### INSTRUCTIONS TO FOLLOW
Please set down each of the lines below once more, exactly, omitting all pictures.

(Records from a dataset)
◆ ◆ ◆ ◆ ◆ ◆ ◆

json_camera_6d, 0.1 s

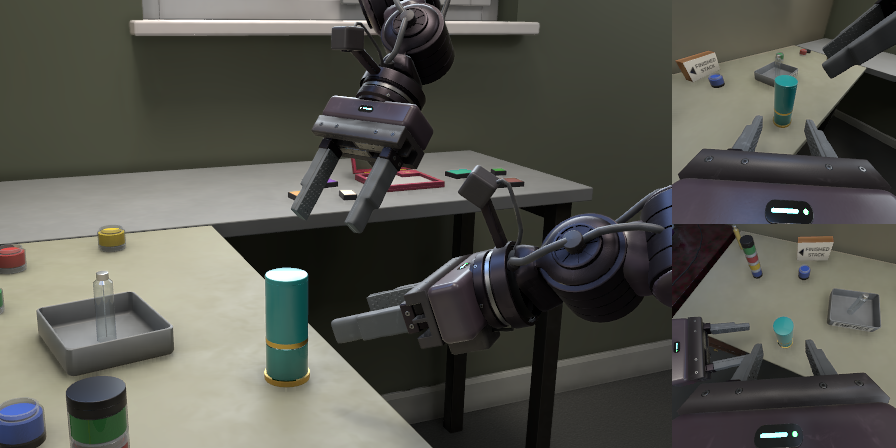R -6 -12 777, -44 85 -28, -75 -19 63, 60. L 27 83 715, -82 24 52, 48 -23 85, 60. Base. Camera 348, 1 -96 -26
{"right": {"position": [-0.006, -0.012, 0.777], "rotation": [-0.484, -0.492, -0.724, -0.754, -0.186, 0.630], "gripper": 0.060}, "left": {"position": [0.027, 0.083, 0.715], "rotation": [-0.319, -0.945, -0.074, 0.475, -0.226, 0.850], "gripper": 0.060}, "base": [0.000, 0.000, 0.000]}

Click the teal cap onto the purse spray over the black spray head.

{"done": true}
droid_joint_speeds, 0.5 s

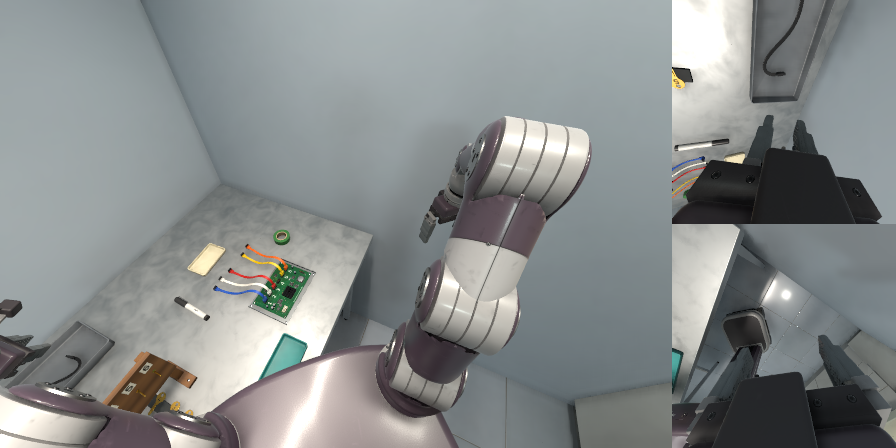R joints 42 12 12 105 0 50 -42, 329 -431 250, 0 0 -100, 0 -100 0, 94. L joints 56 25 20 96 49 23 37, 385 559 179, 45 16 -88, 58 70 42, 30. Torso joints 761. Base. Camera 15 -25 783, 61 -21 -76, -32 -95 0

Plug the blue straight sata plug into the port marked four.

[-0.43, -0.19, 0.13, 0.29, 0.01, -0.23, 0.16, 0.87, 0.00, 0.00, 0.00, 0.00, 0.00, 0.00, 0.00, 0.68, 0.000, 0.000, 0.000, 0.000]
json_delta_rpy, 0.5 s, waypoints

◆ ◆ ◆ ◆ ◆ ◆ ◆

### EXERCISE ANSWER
json_camera_6d, 0.1 s

R -6 -12 777, -44 85 -28, -75 -19 63, 60. L 27 83 715, -82 24 52, 48 -23 85, 60. Base. Camera 348, 1 -96 -26
{"right": {"position": [-0.006, -0.012, 0.777], "rotation": [-0.484, -0.492, -0.724, -0.754, -0.186, 0.630], "gripper": 0.060}, "left": {"position": [0.027, 0.083, 0.715], "rotation": [-0.319, -0.945, -0.074, 0.475, -0.226, 0.850], "gripper": 0.060}, "base": [0.000, 0.000, 0.000]}

Click the teal cap onto the purse spray over the black spray head.

{"done": true}
droid_joint_speeds, 0.5 s

R joints 42 12 12 105 0 50 -42, 329 -431 250, 0 0 -100, 0 -100 0, 94. L joints 56 25 20 96 49 23 37, 385 559 179, 45 16 -88, 58 70 42, 30. Torso joints 761. Base. Camera 15 -25 783, 61 -21 -76, -32 -95 0

Plug the blue straight sata plug into the port marked four.

[-0.43, -0.19, 0.13, 0.29, 0.01, -0.23, 0.16, 0.87, 0.00, 0.00, 0.00, 0.00, 0.00, 0.00, 0.00, 0.68, 0.000, 0.000, 0.000, 0.000]
json_delta_rpy, 0.5 s, waypoints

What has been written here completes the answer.